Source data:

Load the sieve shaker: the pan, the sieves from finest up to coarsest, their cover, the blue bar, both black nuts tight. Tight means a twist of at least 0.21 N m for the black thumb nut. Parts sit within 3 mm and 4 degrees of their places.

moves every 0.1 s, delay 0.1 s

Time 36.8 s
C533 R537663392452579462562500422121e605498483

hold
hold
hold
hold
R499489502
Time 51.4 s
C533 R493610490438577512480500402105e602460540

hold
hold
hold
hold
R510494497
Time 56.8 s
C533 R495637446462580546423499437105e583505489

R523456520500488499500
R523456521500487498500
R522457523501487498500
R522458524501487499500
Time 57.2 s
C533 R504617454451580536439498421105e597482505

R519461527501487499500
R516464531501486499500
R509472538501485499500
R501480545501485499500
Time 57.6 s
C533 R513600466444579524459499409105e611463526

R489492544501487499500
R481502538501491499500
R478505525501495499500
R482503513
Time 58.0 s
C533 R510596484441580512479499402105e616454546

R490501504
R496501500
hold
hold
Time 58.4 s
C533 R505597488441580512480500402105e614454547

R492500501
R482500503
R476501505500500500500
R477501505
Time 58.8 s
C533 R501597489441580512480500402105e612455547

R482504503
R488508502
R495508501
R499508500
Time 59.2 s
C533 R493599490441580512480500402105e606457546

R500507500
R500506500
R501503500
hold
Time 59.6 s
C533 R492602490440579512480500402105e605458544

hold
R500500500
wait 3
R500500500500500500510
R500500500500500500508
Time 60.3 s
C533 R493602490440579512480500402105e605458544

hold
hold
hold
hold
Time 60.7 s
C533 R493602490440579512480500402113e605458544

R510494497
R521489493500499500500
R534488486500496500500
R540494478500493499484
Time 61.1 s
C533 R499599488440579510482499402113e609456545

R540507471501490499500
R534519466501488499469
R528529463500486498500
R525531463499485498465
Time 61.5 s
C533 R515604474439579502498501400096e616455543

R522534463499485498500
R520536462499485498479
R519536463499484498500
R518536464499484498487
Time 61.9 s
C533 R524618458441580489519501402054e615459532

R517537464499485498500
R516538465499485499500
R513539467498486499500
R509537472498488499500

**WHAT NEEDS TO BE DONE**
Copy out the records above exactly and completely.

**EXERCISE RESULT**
Load the sieve shaker: the pan, the sieves from finest up to coarsest, their cover, the blue bar, both black nuts tight. Tight means a twist of at least 0.21 N m for the black thumb nut. Parts sit within 3 mm and 4 degrees of their places.

moves every 0.1 s, delay 0.1 s

Time 36.8 s
C533 R537663392452579462562500422121e605498483

hold
hold
hold
hold
R499489502
Time 51.4 s
C533 R493610490438577512480500402105e602460540

hold
hold
hold
hold
R510494497
Time 56.8 s
C533 R495637446462580546423499437105e583505489

R523456520500488499500
R523456521500487498500
R522457523501487498500
R522458524501487499500
Time 57.2 s
C533 R504617454451580536439498421105e597482505

R519461527501487499500
R516464531501486499500
R509472538501485499500
R501480545501485499500
Time 57.6 s
C533 R513600466444579524459499409105e611463526

R489492544501487499500
R481502538501491499500
R478505525501495499500
R482503513
Time 58.0 s
C533 R510596484441580512479499402105e616454546

R490501504
R496501500
hold
hold
Time 58.4 s
C533 R505597488441580512480500402105e614454547

R492500501
R482500503
R476501505500500500500
R477501505
Time 58.8 s
C533 R501597489441580512480500402105e612455547

R482504503
R488508502
R495508501
R499508500
Time 59.2 s
C533 R493599490441580512480500402105e606457546

R500507500
R500506500
R501503500
hold
Time 59.6 s
C533 R492602490440579512480500402105e605458544

hold
R500500500
wait 3
R500500500500500500510
R500500500500500500508
Time 60.3 s
C533 R493602490440579512480500402105e605458544

hold
hold
hold
hold
Time 60.7 s
C533 R493602490440579512480500402113e605458544

R510494497
R521489493500499500500
R534488486500496500500
R540494478500493499484
Time 61.1 s
C533 R499599488440579510482499402113e609456545

R540507471501490499500
R534519466501488499469
R528529463500486498500
R525531463499485498465
Time 61.5 s
C533 R515604474439579502498501400096e616455543

R522534463499485498500
R520536462499485498479
R519536463499484498500
R518536464499484498487
Time 61.9 s
C533 R524618458441580489519501402054e615459532

R517537464499485498500
R516538465499485499500
R513539467498486499500
R509537472498488499500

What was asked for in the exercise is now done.